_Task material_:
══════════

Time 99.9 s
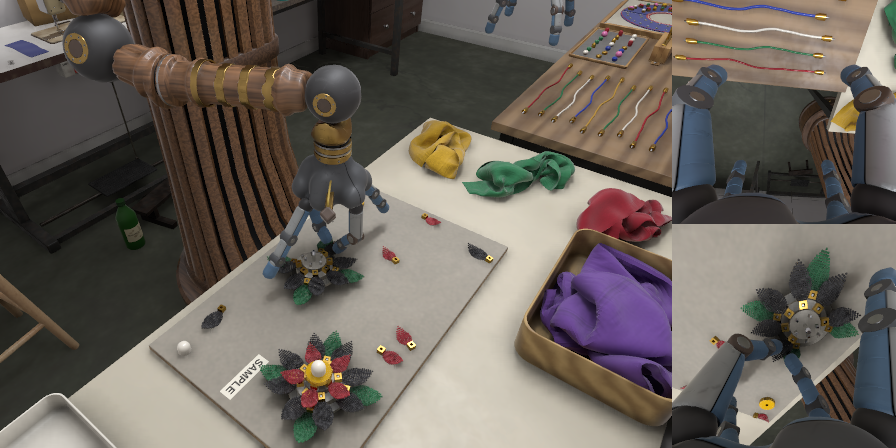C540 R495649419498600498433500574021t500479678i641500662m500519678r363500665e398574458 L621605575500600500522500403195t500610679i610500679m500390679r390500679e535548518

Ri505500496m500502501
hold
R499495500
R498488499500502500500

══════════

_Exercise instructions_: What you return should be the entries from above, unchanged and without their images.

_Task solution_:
Time 99.9 s
C540 R495649419498600498433500574021t500479678i641500662m500519678r363500665e398574458 L621605575500600500522500403195t500610679i610500679m500390679r390500679e535548518

Ri505500496m500502501
hold
R499495500
R498488499500502500500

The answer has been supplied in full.